Di sisi lain, masyarakat sipil berharap agar pergantian pejabat ini tidak berhenti di level simbolik. Pekerjaan rumah besar Kejaksaan masih menumpuk—dari penuntasan kasus besar, penanganan kejahatan keuangan lintas negara, hingga optimalisasi pengembalian aset negara.

Burhanuddin sendiri menutup acara dengan pesan moral yang kuat: “Keadilan harus dirasakan, bukan hanya didengar. Kalian yang dilantik hari ini adalah wajah Kejaksaan di mata rakyat.” Ucapan itu disambut tepuk tangan singkat, namun berat dengan makna tanggung jawab.

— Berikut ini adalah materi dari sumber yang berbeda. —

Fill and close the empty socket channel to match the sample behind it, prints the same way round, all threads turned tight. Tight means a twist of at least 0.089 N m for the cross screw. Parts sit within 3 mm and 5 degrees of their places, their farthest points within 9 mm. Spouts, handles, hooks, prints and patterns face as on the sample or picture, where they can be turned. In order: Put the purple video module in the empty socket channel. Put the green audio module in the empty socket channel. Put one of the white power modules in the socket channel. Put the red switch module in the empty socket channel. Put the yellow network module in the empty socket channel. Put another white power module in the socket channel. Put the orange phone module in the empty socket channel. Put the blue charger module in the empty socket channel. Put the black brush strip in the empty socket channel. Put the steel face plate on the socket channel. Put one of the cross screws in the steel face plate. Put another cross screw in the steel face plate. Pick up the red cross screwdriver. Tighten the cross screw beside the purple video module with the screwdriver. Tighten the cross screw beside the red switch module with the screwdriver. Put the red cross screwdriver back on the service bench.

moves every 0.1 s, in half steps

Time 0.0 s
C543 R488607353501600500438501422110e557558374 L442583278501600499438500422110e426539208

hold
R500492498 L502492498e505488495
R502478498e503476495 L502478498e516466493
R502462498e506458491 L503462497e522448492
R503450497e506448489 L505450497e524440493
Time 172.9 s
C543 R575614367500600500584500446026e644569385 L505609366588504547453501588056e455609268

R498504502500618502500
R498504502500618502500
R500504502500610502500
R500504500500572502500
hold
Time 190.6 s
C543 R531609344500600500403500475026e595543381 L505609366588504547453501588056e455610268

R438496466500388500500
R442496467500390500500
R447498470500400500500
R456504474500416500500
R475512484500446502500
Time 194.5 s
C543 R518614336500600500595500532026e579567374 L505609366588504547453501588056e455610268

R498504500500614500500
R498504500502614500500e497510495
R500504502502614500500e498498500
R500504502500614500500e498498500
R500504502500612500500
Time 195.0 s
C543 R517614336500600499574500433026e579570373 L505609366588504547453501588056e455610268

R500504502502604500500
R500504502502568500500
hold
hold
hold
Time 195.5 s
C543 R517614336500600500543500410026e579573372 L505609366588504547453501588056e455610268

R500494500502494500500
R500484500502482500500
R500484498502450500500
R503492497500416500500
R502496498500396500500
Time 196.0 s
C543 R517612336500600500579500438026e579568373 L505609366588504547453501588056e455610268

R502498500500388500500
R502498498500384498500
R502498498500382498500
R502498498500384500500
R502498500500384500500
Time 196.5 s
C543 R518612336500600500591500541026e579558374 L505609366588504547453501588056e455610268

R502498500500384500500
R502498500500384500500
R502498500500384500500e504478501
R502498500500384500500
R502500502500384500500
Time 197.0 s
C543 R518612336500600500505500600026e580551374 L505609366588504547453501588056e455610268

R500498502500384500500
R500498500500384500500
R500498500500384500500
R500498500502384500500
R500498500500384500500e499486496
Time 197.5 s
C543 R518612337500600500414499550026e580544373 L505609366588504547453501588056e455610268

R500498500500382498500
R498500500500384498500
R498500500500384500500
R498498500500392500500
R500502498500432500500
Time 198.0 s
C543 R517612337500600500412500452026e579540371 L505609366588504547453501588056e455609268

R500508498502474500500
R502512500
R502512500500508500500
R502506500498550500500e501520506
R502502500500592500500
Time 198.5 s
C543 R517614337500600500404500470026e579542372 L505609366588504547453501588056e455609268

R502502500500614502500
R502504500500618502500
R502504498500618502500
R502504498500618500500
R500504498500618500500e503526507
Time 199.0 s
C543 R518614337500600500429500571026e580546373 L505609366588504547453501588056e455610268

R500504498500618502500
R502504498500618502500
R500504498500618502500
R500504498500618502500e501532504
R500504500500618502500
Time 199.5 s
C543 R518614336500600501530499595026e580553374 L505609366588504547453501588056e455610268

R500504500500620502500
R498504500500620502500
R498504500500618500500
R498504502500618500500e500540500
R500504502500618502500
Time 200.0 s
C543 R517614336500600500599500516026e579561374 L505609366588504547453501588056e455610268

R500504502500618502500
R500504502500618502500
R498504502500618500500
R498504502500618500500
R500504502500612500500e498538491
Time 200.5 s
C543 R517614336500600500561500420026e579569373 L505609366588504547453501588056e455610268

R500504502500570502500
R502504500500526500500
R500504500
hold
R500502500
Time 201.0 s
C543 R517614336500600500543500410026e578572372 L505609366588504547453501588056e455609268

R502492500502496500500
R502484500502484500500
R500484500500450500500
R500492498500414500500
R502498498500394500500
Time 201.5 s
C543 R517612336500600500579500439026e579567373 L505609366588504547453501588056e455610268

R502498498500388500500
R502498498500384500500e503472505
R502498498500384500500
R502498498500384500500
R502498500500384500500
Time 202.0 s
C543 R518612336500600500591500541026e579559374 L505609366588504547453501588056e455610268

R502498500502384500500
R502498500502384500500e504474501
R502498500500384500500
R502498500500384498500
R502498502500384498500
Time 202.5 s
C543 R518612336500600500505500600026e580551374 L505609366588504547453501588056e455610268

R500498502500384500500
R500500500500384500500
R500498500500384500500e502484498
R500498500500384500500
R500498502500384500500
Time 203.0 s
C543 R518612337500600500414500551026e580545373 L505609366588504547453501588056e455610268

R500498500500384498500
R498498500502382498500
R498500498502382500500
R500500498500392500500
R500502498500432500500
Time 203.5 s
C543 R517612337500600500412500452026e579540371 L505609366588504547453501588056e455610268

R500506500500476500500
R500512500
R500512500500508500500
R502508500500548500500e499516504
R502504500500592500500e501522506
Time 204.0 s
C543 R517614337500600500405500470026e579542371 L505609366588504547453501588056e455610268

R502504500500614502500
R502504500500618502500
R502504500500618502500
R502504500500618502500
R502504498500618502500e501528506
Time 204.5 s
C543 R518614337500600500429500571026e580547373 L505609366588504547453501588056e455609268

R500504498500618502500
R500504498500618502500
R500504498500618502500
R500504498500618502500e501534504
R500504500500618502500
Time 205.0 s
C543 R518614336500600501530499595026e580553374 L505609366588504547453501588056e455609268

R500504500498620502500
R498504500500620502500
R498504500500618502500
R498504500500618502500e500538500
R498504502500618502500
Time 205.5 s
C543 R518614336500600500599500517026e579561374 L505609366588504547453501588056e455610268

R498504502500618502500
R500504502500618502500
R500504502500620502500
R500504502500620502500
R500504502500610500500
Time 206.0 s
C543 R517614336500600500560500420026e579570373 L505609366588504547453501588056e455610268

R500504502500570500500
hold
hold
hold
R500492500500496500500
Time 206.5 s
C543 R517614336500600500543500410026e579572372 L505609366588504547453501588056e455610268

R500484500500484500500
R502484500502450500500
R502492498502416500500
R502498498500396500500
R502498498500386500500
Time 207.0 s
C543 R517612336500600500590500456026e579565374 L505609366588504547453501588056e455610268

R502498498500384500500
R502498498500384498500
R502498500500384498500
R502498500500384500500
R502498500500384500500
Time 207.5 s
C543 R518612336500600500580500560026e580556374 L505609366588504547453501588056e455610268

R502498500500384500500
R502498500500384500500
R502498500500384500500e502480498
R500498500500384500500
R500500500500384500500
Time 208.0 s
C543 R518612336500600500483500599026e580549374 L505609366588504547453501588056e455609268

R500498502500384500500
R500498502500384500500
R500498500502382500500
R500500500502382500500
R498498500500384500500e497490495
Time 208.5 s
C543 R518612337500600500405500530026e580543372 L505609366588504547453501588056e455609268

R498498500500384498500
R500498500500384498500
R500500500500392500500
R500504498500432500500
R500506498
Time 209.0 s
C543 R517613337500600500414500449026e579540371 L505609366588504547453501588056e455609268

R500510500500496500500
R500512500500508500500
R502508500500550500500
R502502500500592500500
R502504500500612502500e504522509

Jabatan di Kejaksaan bukan tempat berlindung dari dosa birokrasi. Ia adalah medan ujian integritas. Mereka yang menyalahgunakan wewenang layak disebut pengkhianat hukum, penjagal keadilan yang menodai sumpah jabatan.

Pelantikan ini, dalam pandangan sejumlah akademisi hukum, seharusnya menjadi titik tolak memperkuat sistem kaderisasi berbasis prestasi. Tanpa mekanisme evaluasi terbuka, rotasi akan terjebak dalam siklus “asal ganti orang, bukan ganti perilaku.”

Publik pun menunggu pembuktian nyata. Apakah para Kajati baru ini akan menjadi pelayan hukum atau sekadar penerima jabatan elitis yang nyaman di balik meja pendingin? Pertanyaan itu kini menggantung di benak rakyat yang menaruh harapan pada Kejaksaan.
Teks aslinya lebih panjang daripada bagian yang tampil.